Les paradoxes ne sont ainsi pas passés sous silence : si les femmes portent davantage attention à la
tenue vestimentaire des hommes que l’inverse, elles accordent moins d’importance ‹‹ en théorie et
en pratique ›› à l’attirance physique pour le partenaire. La ventilation sociale des réponses aux
questions sur le physique est analysée : les agricultrices et les ouvrières, par exemple, répondent
moins à la question portant sur “le conjoint idéal”. Cela ne signifie pas qu’elles sont indifférentes à
l’apparence physique, mais cela révèle leur acceptation des ‹‹ aléas et milites du marché matrimonial
›› (p. 108). Elles-mêmes sont moins marquées physiquement par leur appartenance sociale : les
auteurs observent une ‹‹ relative neutralité des corps féminins à 20 ans ››.
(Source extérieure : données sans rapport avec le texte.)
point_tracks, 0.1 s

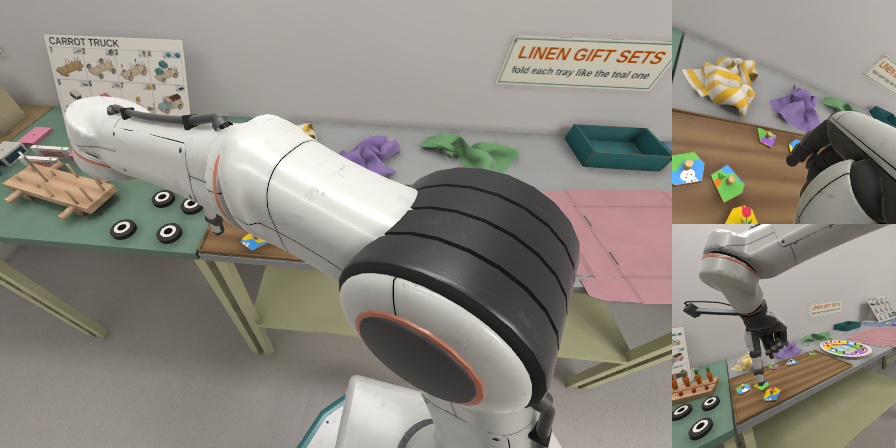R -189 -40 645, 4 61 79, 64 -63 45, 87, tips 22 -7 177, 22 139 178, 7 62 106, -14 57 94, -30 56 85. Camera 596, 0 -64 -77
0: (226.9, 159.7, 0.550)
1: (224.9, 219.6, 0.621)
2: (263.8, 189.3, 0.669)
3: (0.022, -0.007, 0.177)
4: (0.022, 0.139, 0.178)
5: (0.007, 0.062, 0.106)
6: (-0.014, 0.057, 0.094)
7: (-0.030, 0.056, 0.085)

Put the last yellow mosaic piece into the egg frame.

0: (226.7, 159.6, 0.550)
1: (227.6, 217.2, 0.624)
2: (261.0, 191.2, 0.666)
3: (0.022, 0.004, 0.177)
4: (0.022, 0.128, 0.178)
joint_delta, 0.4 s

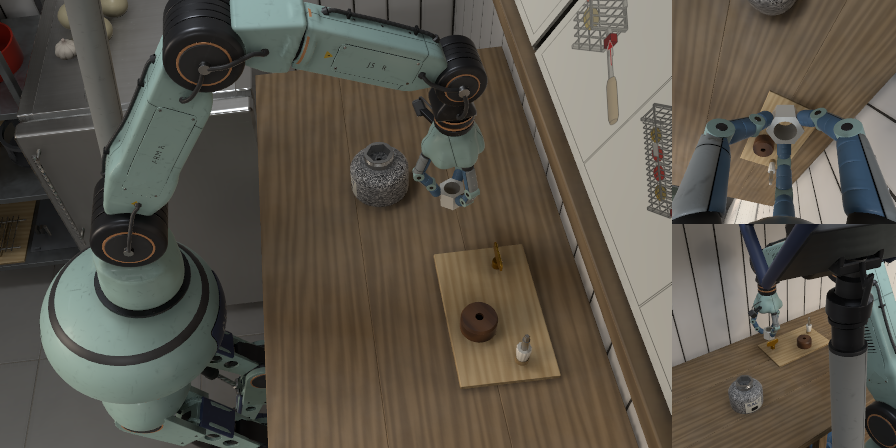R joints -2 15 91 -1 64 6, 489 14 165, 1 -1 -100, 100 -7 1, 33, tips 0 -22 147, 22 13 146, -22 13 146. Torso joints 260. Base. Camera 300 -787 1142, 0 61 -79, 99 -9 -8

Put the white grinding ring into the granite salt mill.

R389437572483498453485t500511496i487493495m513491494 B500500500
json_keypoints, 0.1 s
En fin de chapitre, les auteurs s’intéressent aux catégories du jugement amoureux. Parmi les adjectifs
cités par les enquêtées, certains sont en effet inséparables de leur dimension sociale, comme
“sérieux” et “sécurisant” : pour une femme, le sérieux signifie que l’homme a un emploi stable, alors
qu’inversement, l’homme y voit un gage de moralité ‹‹ qui préfigure une vertu domestique ›› (p. 164).
Le troisième chapitre s’intéresse à l’écart d’âge entre les conjoints, et s’interroge sur la dimension de
consentement d’une telle domination. Selon Bozon et Héran, la théorie de l’échange des capitaux
(argent et statut social masculins contre jeunesse et physique féminins) n’est pas suffisamment
heuristique. Ils s’interrogent sur les préférences intériorisées, notamment en terme d’âge : en
gardant à l’esprit les différences entre mariage et cohabitation (pp. 132-133), ils montrent comment
l’écart d’âge, en faveur de l’homme, est encore plus marqué lors de la deuxième ‹‹ mise en couple ››,
que lors de la première, notamment dans les cas de remariage.